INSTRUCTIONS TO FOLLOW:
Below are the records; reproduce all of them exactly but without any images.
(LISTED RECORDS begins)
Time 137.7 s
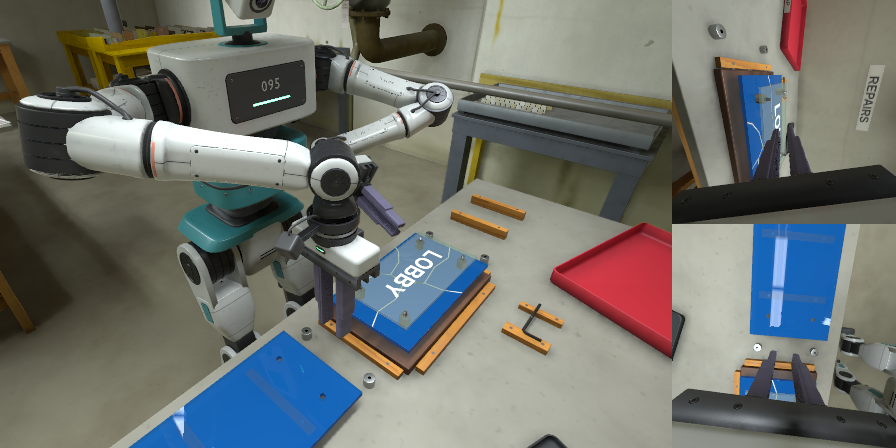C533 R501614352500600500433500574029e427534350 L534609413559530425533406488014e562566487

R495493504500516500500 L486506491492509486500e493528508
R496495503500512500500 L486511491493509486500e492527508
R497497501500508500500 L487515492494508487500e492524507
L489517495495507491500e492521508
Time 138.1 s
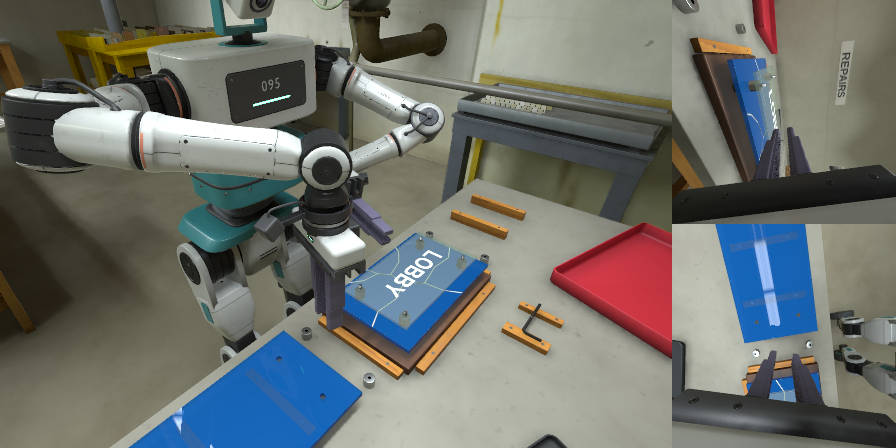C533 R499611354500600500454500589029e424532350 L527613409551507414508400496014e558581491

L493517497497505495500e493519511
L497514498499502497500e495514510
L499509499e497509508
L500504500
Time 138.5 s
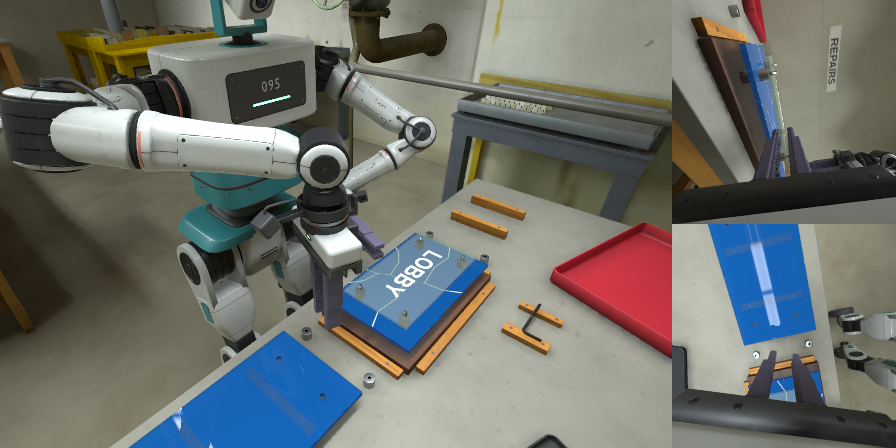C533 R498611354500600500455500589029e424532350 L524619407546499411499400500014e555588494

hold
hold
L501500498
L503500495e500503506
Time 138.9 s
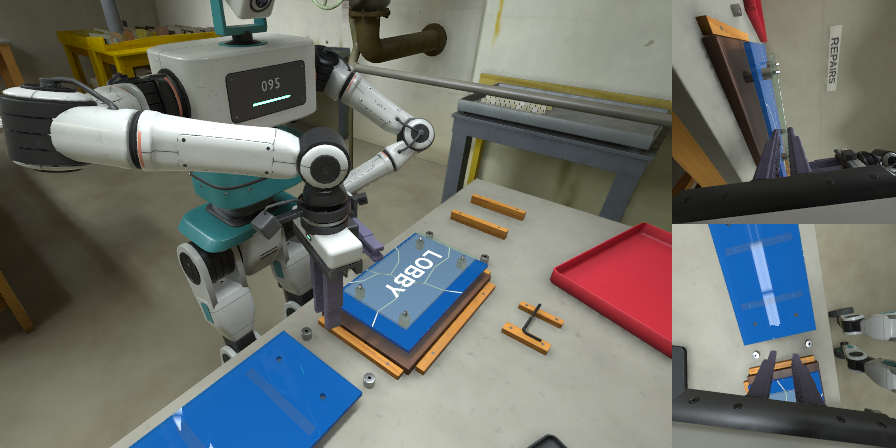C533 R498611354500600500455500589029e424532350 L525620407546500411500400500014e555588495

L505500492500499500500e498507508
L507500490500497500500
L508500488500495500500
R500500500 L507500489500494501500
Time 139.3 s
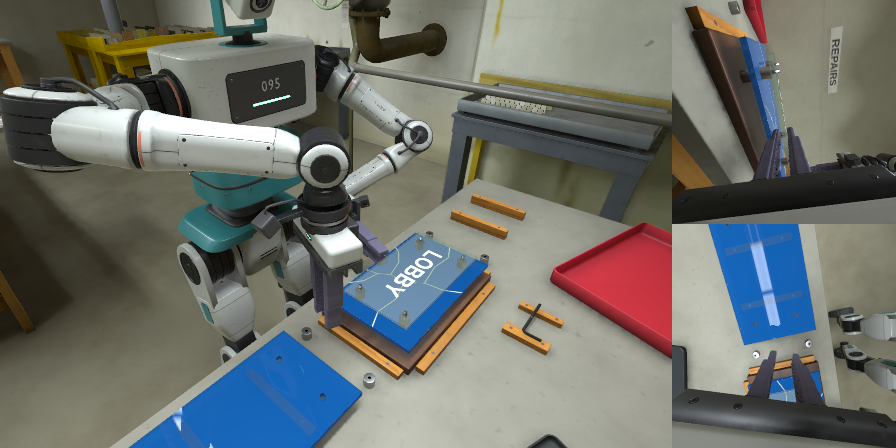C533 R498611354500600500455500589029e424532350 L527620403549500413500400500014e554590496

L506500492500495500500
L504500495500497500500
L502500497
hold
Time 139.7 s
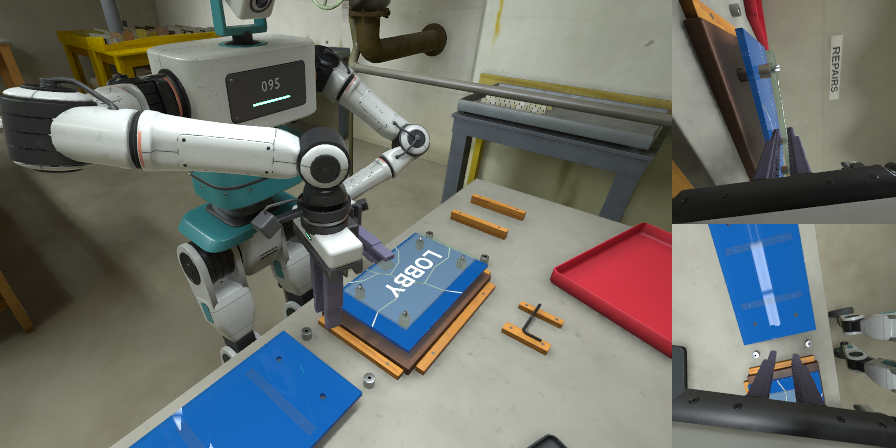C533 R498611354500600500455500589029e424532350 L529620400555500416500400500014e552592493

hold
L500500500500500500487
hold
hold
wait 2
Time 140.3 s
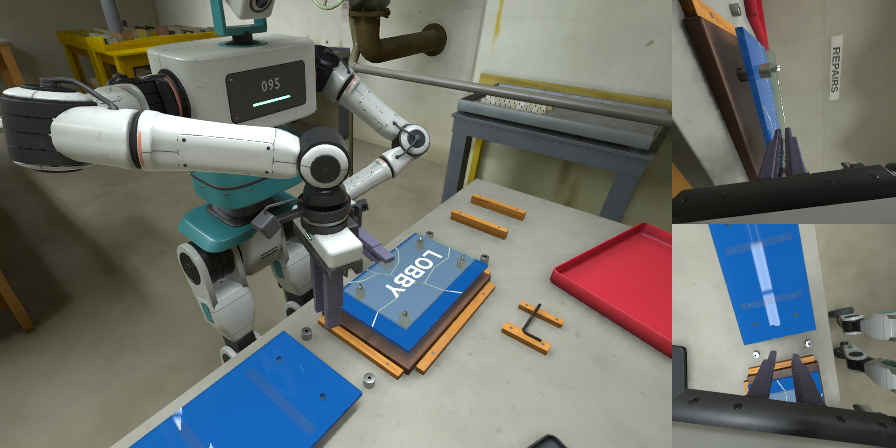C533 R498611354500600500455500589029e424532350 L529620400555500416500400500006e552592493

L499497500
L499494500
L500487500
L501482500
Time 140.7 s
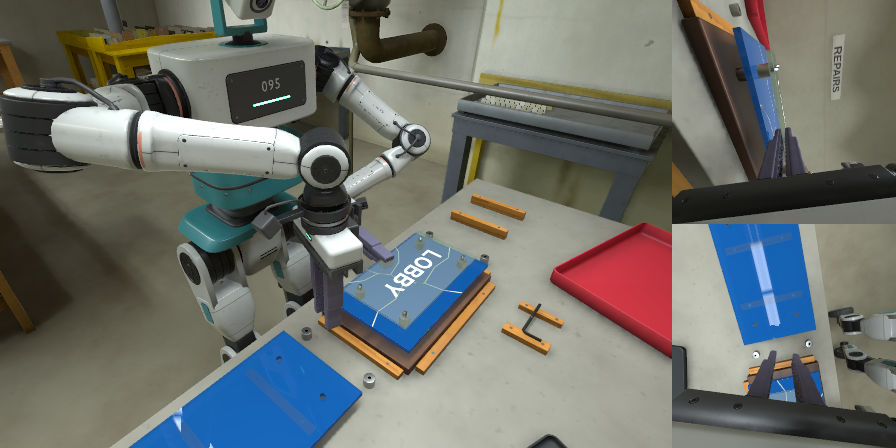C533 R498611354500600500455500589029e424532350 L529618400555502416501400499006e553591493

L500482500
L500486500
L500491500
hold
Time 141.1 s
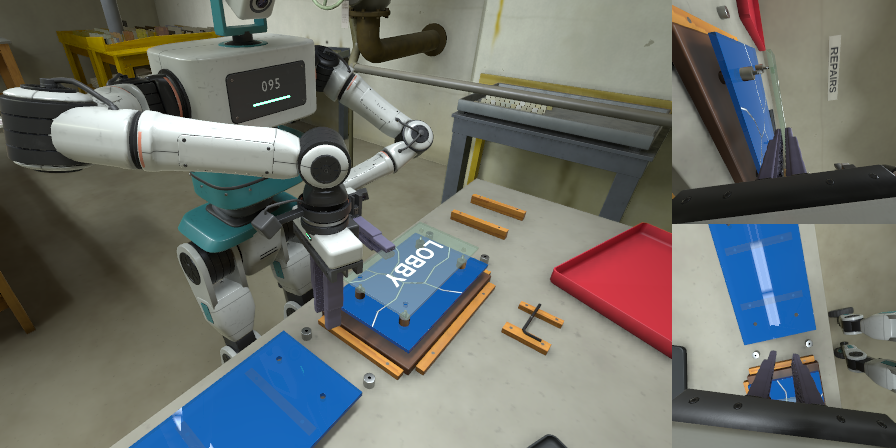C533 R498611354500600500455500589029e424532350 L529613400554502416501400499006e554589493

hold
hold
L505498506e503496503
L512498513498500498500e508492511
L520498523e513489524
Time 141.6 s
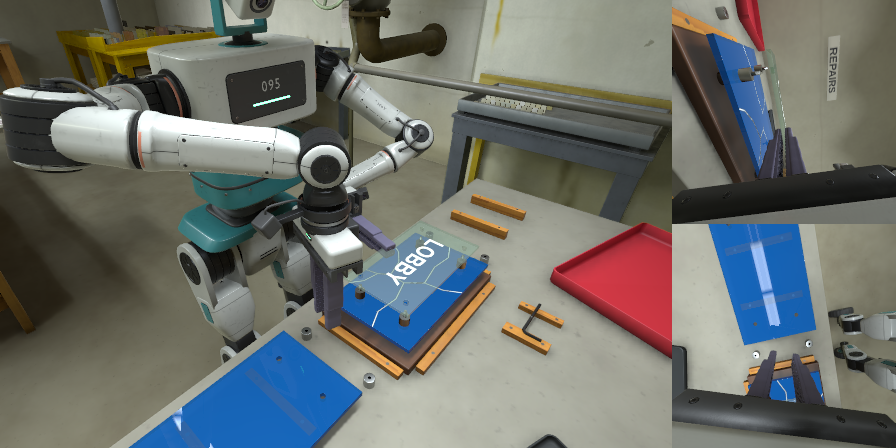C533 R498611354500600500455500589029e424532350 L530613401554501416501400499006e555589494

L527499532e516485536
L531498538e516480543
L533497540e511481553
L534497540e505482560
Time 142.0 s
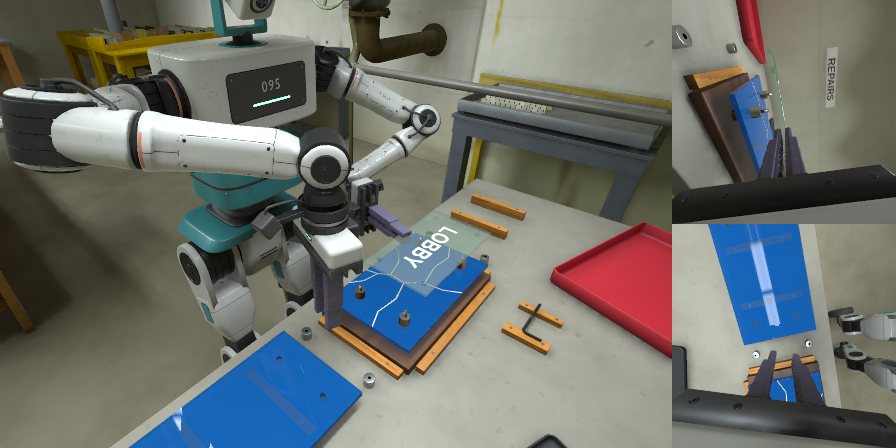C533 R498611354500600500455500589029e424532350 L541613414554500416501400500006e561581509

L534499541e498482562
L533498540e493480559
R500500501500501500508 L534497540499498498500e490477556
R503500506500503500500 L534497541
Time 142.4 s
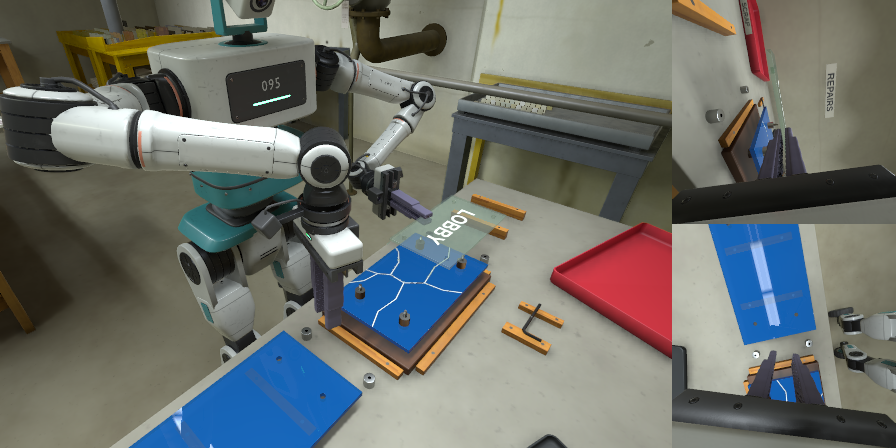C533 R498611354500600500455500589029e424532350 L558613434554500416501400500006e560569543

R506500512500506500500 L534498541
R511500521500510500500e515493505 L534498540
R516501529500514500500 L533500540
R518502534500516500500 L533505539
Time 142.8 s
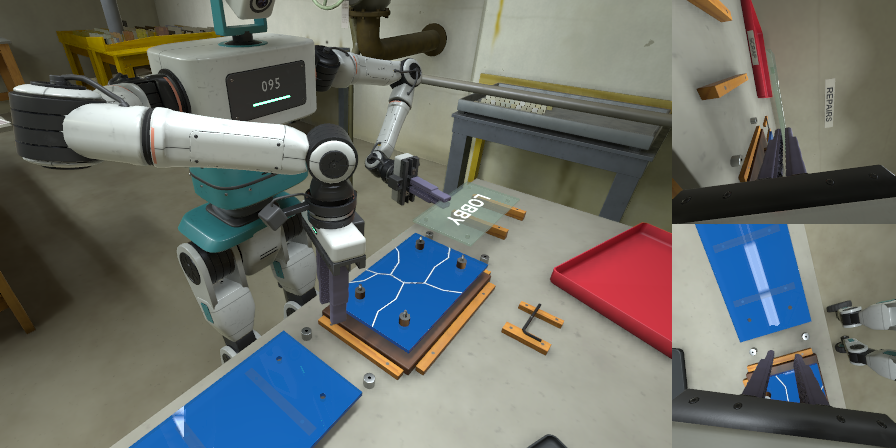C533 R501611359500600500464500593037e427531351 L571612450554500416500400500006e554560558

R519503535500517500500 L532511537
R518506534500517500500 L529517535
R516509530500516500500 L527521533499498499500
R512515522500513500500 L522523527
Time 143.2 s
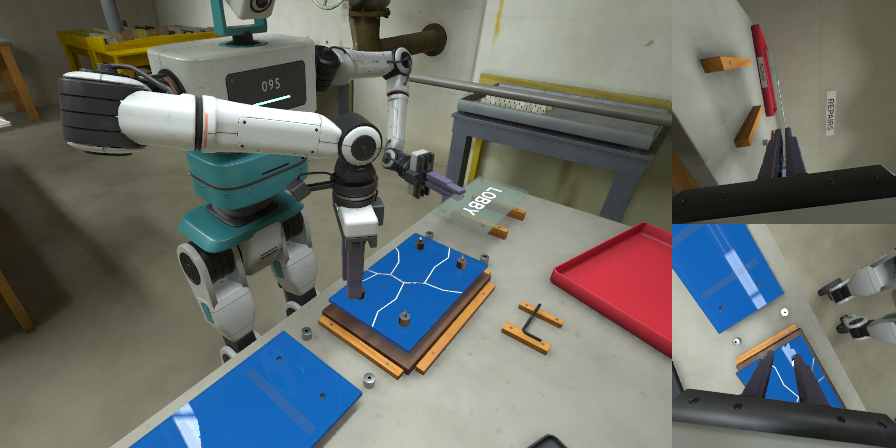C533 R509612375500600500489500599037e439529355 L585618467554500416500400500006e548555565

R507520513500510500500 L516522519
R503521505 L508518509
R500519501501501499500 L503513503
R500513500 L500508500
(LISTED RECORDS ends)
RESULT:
Time 137.7 s
C533 R501614352500600500433500574029e427534350 L534609413559530425533406488014e562566487

R495493504500516500500 L486506491492509486500e493528508
R496495503500512500500 L486511491493509486500e492527508
R497497501500508500500 L487515492494508487500e492524507
L489517495495507491500e492521508
Time 138.1 s
C533 R499611354500600500454500589029e424532350 L527613409551507414508400496014e558581491

L493517497497505495500e493519511
L497514498499502497500e495514510
L499509499e497509508
L500504500
Time 138.5 s
C533 R498611354500600500455500589029e424532350 L524619407546499411499400500014e555588494

hold
hold
L501500498
L503500495e500503506
Time 138.9 s
C533 R498611354500600500455500589029e424532350 L525620407546500411500400500014e555588495

L505500492500499500500e498507508
L507500490500497500500
L508500488500495500500
R500500500 L507500489500494501500
Time 139.3 s
C533 R498611354500600500455500589029e424532350 L527620403549500413500400500014e554590496

L506500492500495500500
L504500495500497500500
L502500497
hold
Time 139.7 s
C533 R498611354500600500455500589029e424532350 L529620400555500416500400500014e552592493

hold
L500500500500500500487
hold
hold
wait 2
Time 140.3 s
C533 R498611354500600500455500589029e424532350 L529620400555500416500400500006e552592493

L499497500
L499494500
L500487500
L501482500
Time 140.7 s
C533 R498611354500600500455500589029e424532350 L529618400555502416501400499006e553591493

L500482500
L500486500
L500491500
hold
Time 141.1 s
C533 R498611354500600500455500589029e424532350 L529613400554502416501400499006e554589493

hold
hold
L505498506e503496503
L512498513498500498500e508492511
L520498523e513489524
Time 141.6 s
C533 R498611354500600500455500589029e424532350 L530613401554501416501400499006e555589494

L527499532e516485536
L531498538e516480543
L533497540e511481553
L534497540e505482560
Time 142.0 s
C533 R498611354500600500455500589029e424532350 L541613414554500416501400500006e561581509

L534499541e498482562
L533498540e493480559
R500500501500501500508 L534497540499498498500e490477556
R503500506500503500500 L534497541
Time 142.4 s
C533 R498611354500600500455500589029e424532350 L558613434554500416501400500006e560569543

R506500512500506500500 L534498541
R511500521500510500500e515493505 L534498540
R516501529500514500500 L533500540
R518502534500516500500 L533505539
Time 142.8 s
C533 R501611359500600500464500593037e427531351 L571612450554500416500400500006e554560558

R519503535500517500500 L532511537
R518506534500517500500 L529517535
R516509530500516500500 L527521533499498499500
R512515522500513500500 L522523527
Time 143.2 s
C533 R509612375500600500489500599037e439529355 L585618467554500416500400500006e548555565

R507520513500510500500 L516522519
R503521505 L508518509
R500519501501501499500 L503513503
R500513500 L500508500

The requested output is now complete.